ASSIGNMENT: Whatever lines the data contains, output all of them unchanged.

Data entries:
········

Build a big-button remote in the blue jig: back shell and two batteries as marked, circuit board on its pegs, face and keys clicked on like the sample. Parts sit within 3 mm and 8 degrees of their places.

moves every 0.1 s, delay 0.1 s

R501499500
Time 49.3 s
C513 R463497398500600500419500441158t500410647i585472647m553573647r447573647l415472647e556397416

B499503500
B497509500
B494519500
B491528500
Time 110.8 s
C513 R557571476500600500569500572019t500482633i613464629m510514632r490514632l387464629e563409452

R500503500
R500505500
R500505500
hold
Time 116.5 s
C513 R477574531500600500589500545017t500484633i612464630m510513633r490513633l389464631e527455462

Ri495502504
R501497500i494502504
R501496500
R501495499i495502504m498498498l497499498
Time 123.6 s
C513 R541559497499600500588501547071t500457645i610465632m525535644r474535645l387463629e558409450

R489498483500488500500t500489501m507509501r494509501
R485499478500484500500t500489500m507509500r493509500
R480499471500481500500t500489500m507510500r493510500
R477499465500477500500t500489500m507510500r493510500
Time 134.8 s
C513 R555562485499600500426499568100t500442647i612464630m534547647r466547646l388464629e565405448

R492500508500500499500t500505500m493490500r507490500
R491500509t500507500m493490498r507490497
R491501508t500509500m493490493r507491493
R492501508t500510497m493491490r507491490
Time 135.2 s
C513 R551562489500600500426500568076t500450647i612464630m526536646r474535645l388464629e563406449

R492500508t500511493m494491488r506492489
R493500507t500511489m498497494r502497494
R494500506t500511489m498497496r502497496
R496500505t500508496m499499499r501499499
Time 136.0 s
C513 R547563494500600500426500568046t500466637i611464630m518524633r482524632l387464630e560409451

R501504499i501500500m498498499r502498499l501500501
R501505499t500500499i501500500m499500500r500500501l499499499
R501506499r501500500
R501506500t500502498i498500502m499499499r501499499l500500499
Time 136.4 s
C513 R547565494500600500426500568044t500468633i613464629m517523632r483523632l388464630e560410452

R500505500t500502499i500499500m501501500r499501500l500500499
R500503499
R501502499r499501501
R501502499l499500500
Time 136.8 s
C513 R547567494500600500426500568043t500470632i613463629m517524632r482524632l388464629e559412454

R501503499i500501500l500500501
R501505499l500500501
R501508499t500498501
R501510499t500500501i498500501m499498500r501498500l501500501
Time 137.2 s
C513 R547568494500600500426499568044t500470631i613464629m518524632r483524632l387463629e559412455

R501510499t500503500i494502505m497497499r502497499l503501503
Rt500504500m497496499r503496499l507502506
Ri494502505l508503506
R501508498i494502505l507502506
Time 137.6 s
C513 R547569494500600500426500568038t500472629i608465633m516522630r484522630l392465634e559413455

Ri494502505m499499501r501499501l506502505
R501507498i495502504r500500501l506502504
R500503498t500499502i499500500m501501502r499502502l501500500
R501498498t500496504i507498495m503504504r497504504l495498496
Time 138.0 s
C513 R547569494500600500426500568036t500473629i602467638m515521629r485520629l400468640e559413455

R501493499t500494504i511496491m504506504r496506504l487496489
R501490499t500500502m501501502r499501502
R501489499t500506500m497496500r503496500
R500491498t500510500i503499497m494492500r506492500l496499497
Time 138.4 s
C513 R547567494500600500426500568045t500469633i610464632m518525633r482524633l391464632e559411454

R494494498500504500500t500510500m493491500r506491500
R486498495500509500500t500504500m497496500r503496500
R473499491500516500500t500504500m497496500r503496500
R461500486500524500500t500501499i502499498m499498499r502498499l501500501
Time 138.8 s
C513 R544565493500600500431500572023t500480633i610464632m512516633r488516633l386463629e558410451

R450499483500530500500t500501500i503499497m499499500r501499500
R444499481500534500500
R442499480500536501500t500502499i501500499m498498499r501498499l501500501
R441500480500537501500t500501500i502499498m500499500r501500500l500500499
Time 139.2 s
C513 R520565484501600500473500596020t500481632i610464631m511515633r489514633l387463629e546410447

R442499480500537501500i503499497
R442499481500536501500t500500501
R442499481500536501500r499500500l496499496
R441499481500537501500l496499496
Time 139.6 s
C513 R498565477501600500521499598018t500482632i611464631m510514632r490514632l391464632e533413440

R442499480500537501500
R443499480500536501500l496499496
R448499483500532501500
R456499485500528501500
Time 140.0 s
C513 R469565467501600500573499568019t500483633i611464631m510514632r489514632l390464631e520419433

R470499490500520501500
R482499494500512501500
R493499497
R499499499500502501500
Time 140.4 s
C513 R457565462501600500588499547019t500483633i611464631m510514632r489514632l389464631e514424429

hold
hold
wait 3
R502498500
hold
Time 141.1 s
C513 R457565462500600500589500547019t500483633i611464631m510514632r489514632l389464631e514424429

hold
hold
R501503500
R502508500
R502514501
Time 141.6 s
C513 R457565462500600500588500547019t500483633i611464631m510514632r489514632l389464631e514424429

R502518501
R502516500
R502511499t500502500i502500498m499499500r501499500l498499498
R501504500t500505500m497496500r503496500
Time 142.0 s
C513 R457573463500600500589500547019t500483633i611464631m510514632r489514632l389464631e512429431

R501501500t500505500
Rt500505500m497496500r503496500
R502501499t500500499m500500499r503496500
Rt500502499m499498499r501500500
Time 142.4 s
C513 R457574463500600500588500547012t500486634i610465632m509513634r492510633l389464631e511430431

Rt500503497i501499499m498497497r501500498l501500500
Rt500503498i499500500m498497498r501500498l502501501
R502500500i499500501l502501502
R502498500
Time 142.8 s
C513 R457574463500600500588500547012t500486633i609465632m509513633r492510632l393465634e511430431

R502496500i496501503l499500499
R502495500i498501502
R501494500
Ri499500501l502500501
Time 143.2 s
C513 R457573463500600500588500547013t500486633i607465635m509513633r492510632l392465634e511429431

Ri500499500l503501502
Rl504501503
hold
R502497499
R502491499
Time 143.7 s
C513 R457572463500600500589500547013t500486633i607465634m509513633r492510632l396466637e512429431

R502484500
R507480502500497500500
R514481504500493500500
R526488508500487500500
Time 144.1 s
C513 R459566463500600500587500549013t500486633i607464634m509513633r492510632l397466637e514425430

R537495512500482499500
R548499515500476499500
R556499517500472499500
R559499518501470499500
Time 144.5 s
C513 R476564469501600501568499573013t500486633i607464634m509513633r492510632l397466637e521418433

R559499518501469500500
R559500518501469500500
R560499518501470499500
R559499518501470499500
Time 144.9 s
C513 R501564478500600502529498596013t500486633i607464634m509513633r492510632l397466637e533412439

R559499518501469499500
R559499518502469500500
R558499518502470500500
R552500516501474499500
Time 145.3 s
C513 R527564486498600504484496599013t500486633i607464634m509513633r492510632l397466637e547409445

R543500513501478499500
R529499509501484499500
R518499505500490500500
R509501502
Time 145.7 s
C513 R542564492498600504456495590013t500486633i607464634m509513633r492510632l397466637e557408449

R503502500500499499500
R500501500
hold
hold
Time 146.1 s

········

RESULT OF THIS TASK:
Build a big-button remote in the blue jig: back shell and two batteries as marked, circuit board on its pegs, face and keys clicked on like the sample. Parts sit within 3 mm and 8 degrees of their places.

moves every 0.1 s, delay 0.1 s

R501499500
Time 49.3 s
C513 R463497398500600500419500441158t500410647i585472647m553573647r447573647l415472647e556397416

B499503500
B497509500
B494519500
B491528500
Time 110.8 s
C513 R557571476500600500569500572019t500482633i613464629m510514632r490514632l387464629e563409452

R500503500
R500505500
R500505500
hold
Time 116.5 s
C513 R477574531500600500589500545017t500484633i612464630m510513633r490513633l389464631e527455462

Ri495502504
R501497500i494502504
R501496500
R501495499i495502504m498498498l497499498
Time 123.6 s
C513 R541559497499600500588501547071t500457645i610465632m525535644r474535645l387463629e558409450

R489498483500488500500t500489501m507509501r494509501
R485499478500484500500t500489500m507509500r493509500
R480499471500481500500t500489500m507510500r493510500
R477499465500477500500t500489500m507510500r493510500
Time 134.8 s
C513 R555562485499600500426499568100t500442647i612464630m534547647r466547646l388464629e565405448

R492500508500500499500t500505500m493490500r507490500
R491500509t500507500m493490498r507490497
R491501508t500509500m493490493r507491493
R492501508t500510497m493491490r507491490
Time 135.2 s
C513 R551562489500600500426500568076t500450647i612464630m526536646r474535645l388464629e563406449

R492500508t500511493m494491488r506492489
R493500507t500511489m498497494r502497494
R494500506t500511489m498497496r502497496
R496500505t500508496m499499499r501499499
Time 136.0 s
C513 R547563494500600500426500568046t500466637i611464630m518524633r482524632l387464630e560409451

R501504499i501500500m498498499r502498499l501500501
R501505499t500500499i501500500m499500500r500500501l499499499
R501506499r501500500
R501506500t500502498i498500502m499499499r501499499l500500499
Time 136.4 s
C513 R547565494500600500426500568044t500468633i613464629m517523632r483523632l388464630e560410452

R500505500t500502499i500499500m501501500r499501500l500500499
R500503499
R501502499r499501501
R501502499l499500500
Time 136.8 s
C513 R547567494500600500426500568043t500470632i613463629m517524632r482524632l388464629e559412454

R501503499i500501500l500500501
R501505499l500500501
R501508499t500498501
R501510499t500500501i498500501m499498500r501498500l501500501
Time 137.2 s
C513 R547568494500600500426499568044t500470631i613464629m518524632r483524632l387463629e559412455

R501510499t500503500i494502505m497497499r502497499l503501503
Rt500504500m497496499r503496499l507502506
Ri494502505l508503506
R501508498i494502505l507502506
Time 137.6 s
C513 R547569494500600500426500568038t500472629i608465633m516522630r484522630l392465634e559413455

Ri494502505m499499501r501499501l506502505
R501507498i495502504r500500501l506502504
R500503498t500499502i499500500m501501502r499502502l501500500
R501498498t500496504i507498495m503504504r497504504l495498496
Time 138.0 s
C513 R547569494500600500426500568036t500473629i602467638m515521629r485520629l400468640e559413455

R501493499t500494504i511496491m504506504r496506504l487496489
R501490499t500500502m501501502r499501502
R501489499t500506500m497496500r503496500
R500491498t500510500i503499497m494492500r506492500l496499497
Time 138.4 s
C513 R547567494500600500426500568045t500469633i610464632m518525633r482524633l391464632e559411454

R494494498500504500500t500510500m493491500r506491500
R486498495500509500500t500504500m497496500r503496500
R473499491500516500500t500504500m497496500r503496500
R461500486500524500500t500501499i502499498m499498499r502498499l501500501
Time 138.8 s
C513 R544565493500600500431500572023t500480633i610464632m512516633r488516633l386463629e558410451

R450499483500530500500t500501500i503499497m499499500r501499500
R444499481500534500500
R442499480500536501500t500502499i501500499m498498499r501498499l501500501
R441500480500537501500t500501500i502499498m500499500r501500500l500500499
Time 139.2 s
C513 R520565484501600500473500596020t500481632i610464631m511515633r489514633l387463629e546410447

R442499480500537501500i503499497
R442499481500536501500t500500501
R442499481500536501500r499500500l496499496
R441499481500537501500l496499496
Time 139.6 s
C513 R498565477501600500521499598018t500482632i611464631m510514632r490514632l391464632e533413440

R442499480500537501500
R443499480500536501500l496499496
R448499483500532501500
R456499485500528501500
Time 140.0 s
C513 R469565467501600500573499568019t500483633i611464631m510514632r489514632l390464631e520419433

R470499490500520501500
R482499494500512501500
R493499497
R499499499500502501500
Time 140.4 s
C513 R457565462501600500588499547019t500483633i611464631m510514632r489514632l389464631e514424429

hold
hold
wait 3
R502498500
hold
Time 141.1 s
C513 R457565462500600500589500547019t500483633i611464631m510514632r489514632l389464631e514424429

hold
hold
R501503500
R502508500
R502514501
Time 141.6 s
C513 R457565462500600500588500547019t500483633i611464631m510514632r489514632l389464631e514424429

R502518501
R502516500
R502511499t500502500i502500498m499499500r501499500l498499498
R501504500t500505500m497496500r503496500
Time 142.0 s
C513 R457573463500600500589500547019t500483633i611464631m510514632r489514632l389464631e512429431

R501501500t500505500
Rt500505500m497496500r503496500
R502501499t500500499m500500499r503496500
Rt500502499m499498499r501500500
Time 142.4 s
C513 R457574463500600500588500547012t500486634i610465632m509513634r492510633l389464631e511430431

Rt500503497i501499499m498497497r501500498l501500500
Rt500503498i499500500m498497498r501500498l502501501
R502500500i499500501l502501502
R502498500
Time 142.8 s
C513 R457574463500600500588500547012t500486633i609465632m509513633r492510632l393465634e511430431

R502496500i496501503l499500499
R502495500i498501502
R501494500
Ri499500501l502500501
Time 143.2 s
C513 R457573463500600500588500547013t500486633i607465635m509513633r492510632l392465634e511429431

Ri500499500l503501502
Rl504501503
hold
R502497499
R502491499
Time 143.7 s
C513 R457572463500600500589500547013t500486633i607465634m509513633r492510632l396466637e512429431

R502484500
R507480502500497500500
R514481504500493500500
R526488508500487500500
Time 144.1 s
C513 R459566463500600500587500549013t500486633i607464634m509513633r492510632l397466637e514425430

R537495512500482499500
R548499515500476499500
R556499517500472499500
R559499518501470499500
Time 144.5 s
C513 R476564469501600501568499573013t500486633i607464634m509513633r492510632l397466637e521418433

R559499518501469500500
R559500518501469500500
R560499518501470499500
R559499518501470499500
Time 144.9 s
C513 R501564478500600502529498596013t500486633i607464634m509513633r492510632l397466637e533412439

R559499518501469499500
R559499518502469500500
R558499518502470500500
R552500516501474499500
Time 145.3 s
C513 R527564486498600504484496599013t500486633i607464634m509513633r492510632l397466637e547409445

R543500513501478499500
R529499509501484499500
R518499505500490500500
R509501502
Time 145.7 s
C513 R542564492498600504456495590013t500486633i607464634m509513633r492510632l397466637e557408449

R503502500500499499500
R500501500
hold
hold
Time 146.1 s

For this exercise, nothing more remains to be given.